Mantarlar, besinlerinin üzerinde ya da içinde yaşayan, hareketsiz heterotrofik organizmaların geniş ve çeşitlilik gösteren bir grubunu oluştururlar. Ekmek küfü iyi bilinen bir örnektir. Üzerinde ürediği ekmek, daha çok, zengin bir enerji kaynağı olan nişastadan oluşmuştur. Fakat nişasta bir polisakkarittir ve bunun çok büyük ve çözünmeyen molekülleri, küfün hücre zarından geçemezler. Absorpsiyondan önce, nişasta kendisini oluşturan yapı taşlarına, basit şekerlere yıkılmalıdır; kısaca, nişasta sindirilmelidir. Sindirim enzimatik hidrolizderi başka bir şey değildir; hatırlayacağınız gibi, bu da su eklenmesini içerir. Ekmek küfünde, hidroliz, hücrelerin dışında, hücre dışı sindirim adı verilen bir olayla gerçekleşir. Küfün hücrelerince sentezlenen sindirim enzimleri, ekmeğin üzerine salgılanırlar ve nişastayı hidrolize ederler. Bu sindirimin ürünü olan basit şekerler, daha sonra rizoyit adı verilen kök benzeri yapılar tarafından absorbe edilirler.

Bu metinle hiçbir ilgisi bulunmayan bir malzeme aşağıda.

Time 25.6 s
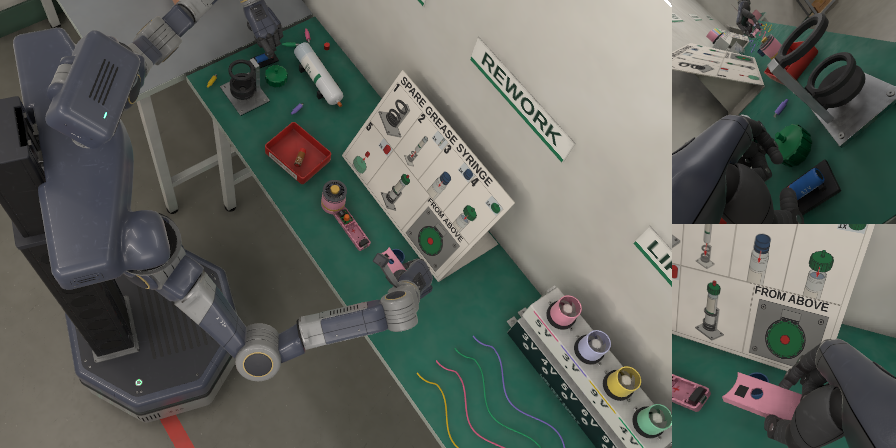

Ekmek üzerinde yaşayan küf, saprofitik bir yaşam biçimi örneği oluşturur; zira besinlerini ölü organik maddelerden sağlar. Ancak birçok mantar parazittir. Gerçekten de ekmek küfünün kendisi de saprofitik beslenmeyle sınırlı değildir; taze sebze ve meyveler üzerindeki zarar verici mantarların en yaygınıdır. Çeşitli parazitik mantarlar, konakçı bitki ve hayvanlarla olan ilişkileri bakımından farklılık gösterirler. Bazı küçük mantarlar, konakçılarının hücrelerinin arasında ürerler; fakat haustoria denilen ve konakçının hücre zarı içine girintiler yapan kök benzeri yapılar çıkartarak bunların sitoplazmalarından besin emerler. Diğer filamentli tipler de birçok konakçı hücresini eş zamanlı olarak istila edip, hücre zarını (bitki konakçılarda hücre duvarını) geçip, bir hücreyi yanındakinden ayırırlar. Adet ayağı mantarının yol açtığı yoğun kaşıntı , haustoria, derideki duyu sinirlerinin ucunu istila ettiği zaman meydana gelir. Konakçılarıyla olan ilişkilerinin ayrıntısı ne olursa olsun, parazitik mantarlar, saprofitik mantarlarla aynı beslenme şeklini uygularlar: enzimler, mantarın üzerinde ya da içinde yaşadığı besin kaynağının içine salgılanırlar; sindirim, hücre dışı olarak meydana gelir ve sindirim ürünleri mantar tarafından absorbe edilir. Hayvanların çoğunun aksine, mantarlarda büyük miktarlarda besinin sindirileceği iç boşluklar yoktur; bunlar, basit olarak, sindirilmiş organik maddeleri, daha çok bitki köklerinin inorganik besinleri absorbe ettiği gibi, vücut yüzeyinden absorbe ederler.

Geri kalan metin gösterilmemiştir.